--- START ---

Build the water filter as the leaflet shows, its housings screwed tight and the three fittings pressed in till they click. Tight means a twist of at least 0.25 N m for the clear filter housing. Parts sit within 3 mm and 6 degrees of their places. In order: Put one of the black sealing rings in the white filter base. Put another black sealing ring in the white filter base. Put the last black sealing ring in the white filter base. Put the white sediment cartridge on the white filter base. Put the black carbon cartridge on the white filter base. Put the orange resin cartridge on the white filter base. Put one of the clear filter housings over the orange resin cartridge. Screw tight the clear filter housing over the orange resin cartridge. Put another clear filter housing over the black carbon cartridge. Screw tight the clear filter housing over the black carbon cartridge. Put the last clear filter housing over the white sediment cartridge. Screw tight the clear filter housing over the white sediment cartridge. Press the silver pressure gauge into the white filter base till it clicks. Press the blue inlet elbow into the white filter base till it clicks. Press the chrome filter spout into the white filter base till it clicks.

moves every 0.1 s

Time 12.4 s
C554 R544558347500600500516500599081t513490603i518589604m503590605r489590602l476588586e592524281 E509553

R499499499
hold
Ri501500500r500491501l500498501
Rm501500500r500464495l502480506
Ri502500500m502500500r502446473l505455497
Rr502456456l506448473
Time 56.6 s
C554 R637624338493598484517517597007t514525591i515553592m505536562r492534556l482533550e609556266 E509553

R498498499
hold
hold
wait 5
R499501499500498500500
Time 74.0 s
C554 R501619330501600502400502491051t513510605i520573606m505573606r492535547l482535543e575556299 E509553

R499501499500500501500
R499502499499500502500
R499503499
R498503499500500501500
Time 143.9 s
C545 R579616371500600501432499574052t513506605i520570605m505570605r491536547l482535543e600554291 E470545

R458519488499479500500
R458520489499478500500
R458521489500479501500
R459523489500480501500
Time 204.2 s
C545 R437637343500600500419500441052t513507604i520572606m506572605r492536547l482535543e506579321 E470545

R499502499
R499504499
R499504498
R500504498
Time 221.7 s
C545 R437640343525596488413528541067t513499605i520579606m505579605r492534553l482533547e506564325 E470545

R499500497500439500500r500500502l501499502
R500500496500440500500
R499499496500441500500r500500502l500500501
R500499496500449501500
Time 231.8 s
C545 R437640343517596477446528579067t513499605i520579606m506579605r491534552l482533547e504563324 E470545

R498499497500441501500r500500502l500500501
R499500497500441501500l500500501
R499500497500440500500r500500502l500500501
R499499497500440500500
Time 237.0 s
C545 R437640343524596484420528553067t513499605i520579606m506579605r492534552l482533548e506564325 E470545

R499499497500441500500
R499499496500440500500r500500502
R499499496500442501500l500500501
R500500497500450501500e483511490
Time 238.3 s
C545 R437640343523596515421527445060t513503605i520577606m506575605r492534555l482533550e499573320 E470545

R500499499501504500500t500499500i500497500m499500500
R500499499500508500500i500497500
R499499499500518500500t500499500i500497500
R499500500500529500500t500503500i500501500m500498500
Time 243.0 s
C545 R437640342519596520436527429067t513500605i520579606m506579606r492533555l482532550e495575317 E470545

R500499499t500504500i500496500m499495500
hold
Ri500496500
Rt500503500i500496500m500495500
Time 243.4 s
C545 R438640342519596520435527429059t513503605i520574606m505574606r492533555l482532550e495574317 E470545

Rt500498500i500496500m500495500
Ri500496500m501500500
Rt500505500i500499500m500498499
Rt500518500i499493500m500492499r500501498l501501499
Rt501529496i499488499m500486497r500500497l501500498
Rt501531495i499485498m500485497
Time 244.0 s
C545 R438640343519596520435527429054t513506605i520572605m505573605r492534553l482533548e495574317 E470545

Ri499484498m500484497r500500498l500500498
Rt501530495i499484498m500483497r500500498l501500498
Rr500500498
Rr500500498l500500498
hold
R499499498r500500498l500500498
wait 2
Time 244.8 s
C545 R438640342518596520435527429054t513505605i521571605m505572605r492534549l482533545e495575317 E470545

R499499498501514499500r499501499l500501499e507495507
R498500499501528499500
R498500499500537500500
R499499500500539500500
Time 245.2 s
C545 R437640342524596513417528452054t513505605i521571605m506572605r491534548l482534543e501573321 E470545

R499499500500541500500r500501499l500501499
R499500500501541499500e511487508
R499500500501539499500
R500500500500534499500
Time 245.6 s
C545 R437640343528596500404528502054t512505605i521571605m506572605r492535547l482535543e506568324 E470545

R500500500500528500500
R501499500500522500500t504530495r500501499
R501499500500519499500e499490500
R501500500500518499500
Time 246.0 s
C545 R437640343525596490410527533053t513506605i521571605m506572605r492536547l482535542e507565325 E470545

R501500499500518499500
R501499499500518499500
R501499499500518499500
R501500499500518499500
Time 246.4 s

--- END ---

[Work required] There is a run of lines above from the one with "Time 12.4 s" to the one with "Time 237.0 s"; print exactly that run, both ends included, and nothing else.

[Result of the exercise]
Time 12.4 s
C554 R544558347500600500516500599081t513490603i518589604m503590605r489590602l476588586e592524281 E509553

R499499499
hold
Ri501500500r500491501l500498501
Rm501500500r500464495l502480506
Ri502500500m502500500r502446473l505455497
Rr502456456l506448473
Time 56.6 s
C554 R637624338493598484517517597007t514525591i515553592m505536562r492534556l482533550e609556266 E509553

R498498499
hold
hold
wait 5
R499501499500498500500
Time 74.0 s
C554 R501619330501600502400502491051t513510605i520573606m505573606r492535547l482535543e575556299 E509553

R499501499500500501500
R499502499499500502500
R499503499
R498503499500500501500
Time 143.9 s
C545 R579616371500600501432499574052t513506605i520570605m505570605r491536547l482535543e600554291 E470545

R458519488499479500500
R458520489499478500500
R458521489500479501500
R459523489500480501500
Time 204.2 s
C545 R437637343500600500419500441052t513507604i520572606m506572605r492536547l482535543e506579321 E470545

R499502499
R499504499
R499504498
R500504498
Time 221.7 s
C545 R437640343525596488413528541067t513499605i520579606m505579605r492534553l482533547e506564325 E470545

R499500497500439500500r500500502l501499502
R500500496500440500500
R499499496500441500500r500500502l500500501
R500499496500449501500
Time 231.8 s
C545 R437640343517596477446528579067t513499605i520579606m506579605r491534552l482533547e504563324 E470545

R498499497500441501500r500500502l500500501
R499500497500441501500l500500501
R499500497500440500500r500500502l500500501
R499499497500440500500
Time 237.0 s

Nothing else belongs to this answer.